Бармалей скинул в угол полушубок и шапку и прямиком направился к большой, беленой известью и пышущей жаром русской печи. Сев на лавку, он с трудом снял ботинки с одеревеневших ног и, задрав их, притиснул подошвы к боку печи.

– Ног не чувствую, так замерзли, – пояснил он. – Что же за холода тут у вас, а? Куда это годится? Куда начальство смотрит?

– Начальство, как всегда, куда надо смотрит. Нормальные холода. Просто следует по погоде обуваться. Смотри, не перегорячи ног, а то болеть будут, – предупредила его баба.

– Ой, не могу!

Бармалей оглянулся, и тут обнаружил, что баба поставила ружьишко к стенке, да спустила платок с головы на плечи, и превратилась в молодую еще женщину лет сорока, крепко сбитую, в самом соку.
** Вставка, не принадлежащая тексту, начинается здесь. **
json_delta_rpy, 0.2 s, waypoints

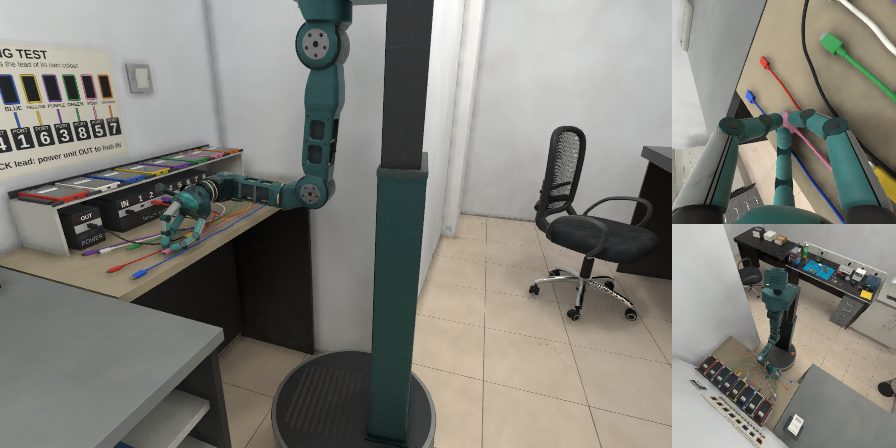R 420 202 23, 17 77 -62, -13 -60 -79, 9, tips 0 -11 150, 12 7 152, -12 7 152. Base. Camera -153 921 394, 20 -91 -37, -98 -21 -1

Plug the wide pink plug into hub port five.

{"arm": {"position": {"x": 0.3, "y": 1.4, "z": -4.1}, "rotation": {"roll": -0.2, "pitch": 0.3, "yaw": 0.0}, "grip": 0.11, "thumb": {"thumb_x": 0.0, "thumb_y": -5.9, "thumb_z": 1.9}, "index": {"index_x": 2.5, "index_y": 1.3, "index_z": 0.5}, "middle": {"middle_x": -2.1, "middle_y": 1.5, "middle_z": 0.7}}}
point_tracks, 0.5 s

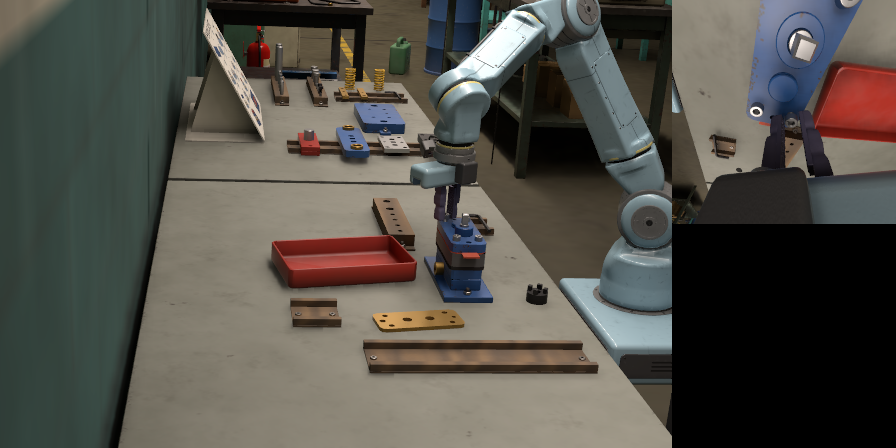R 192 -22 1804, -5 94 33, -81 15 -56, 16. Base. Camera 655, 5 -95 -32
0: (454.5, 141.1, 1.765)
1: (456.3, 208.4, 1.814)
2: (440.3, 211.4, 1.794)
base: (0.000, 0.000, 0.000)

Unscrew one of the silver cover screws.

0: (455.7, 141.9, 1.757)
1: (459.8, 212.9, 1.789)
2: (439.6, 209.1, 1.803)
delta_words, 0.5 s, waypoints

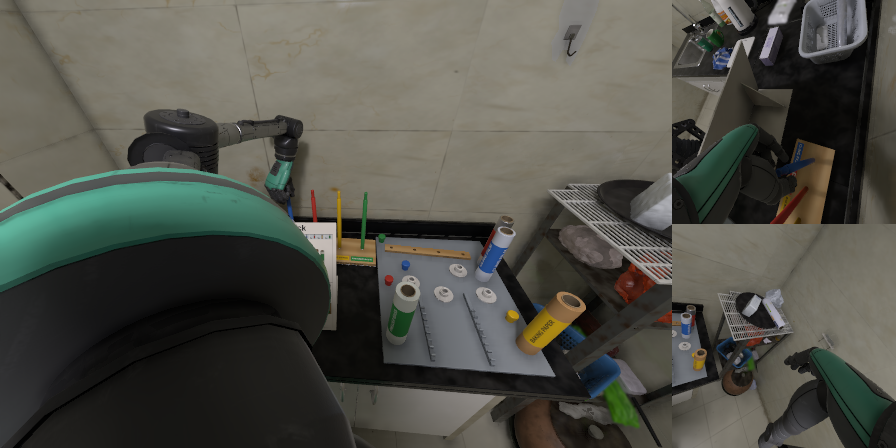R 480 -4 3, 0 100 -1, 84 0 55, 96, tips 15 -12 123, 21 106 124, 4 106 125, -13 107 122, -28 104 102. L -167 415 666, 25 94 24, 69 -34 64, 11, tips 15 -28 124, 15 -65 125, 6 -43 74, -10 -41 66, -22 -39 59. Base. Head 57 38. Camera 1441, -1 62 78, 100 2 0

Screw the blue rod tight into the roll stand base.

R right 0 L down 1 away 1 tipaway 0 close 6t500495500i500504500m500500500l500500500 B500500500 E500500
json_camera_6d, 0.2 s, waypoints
Только на лице ее пригожем лежали морщины тенями, как следы пережитых забот и печалей.

– Как тебя звать-величать, хозяйка? – спросил Бармалей.

– Агафья Никитична я...

Ух, ты! – оценил Бармалей. Как серьезно. И как красиво!

Убранство дома выявилось самым простым, деревенским, о каком читал и каковое представлял себе Борис. Кроме печи, имелся еще крепко сбитый деревянный стол, большой, для всей семьи, да лавка подле него. На стенах ходики болтливые да вышитые самой хозяйкой, видимо, рушники. Но вот освещалась комната старинной бронзовой люстрой с выдутым пузырем стеклом, что показалось гостю необычным для этого дома роскошеством.

Обернувшись обратно к печи, Бармалей как раз всю семью и обнаружил. Четыре вихрастых, светловолосых, как у матери, детские головы. Свесившись с лежанки, устроенной на печи, жадно рассматривали его охочие до новостей четыре пары детских глаз.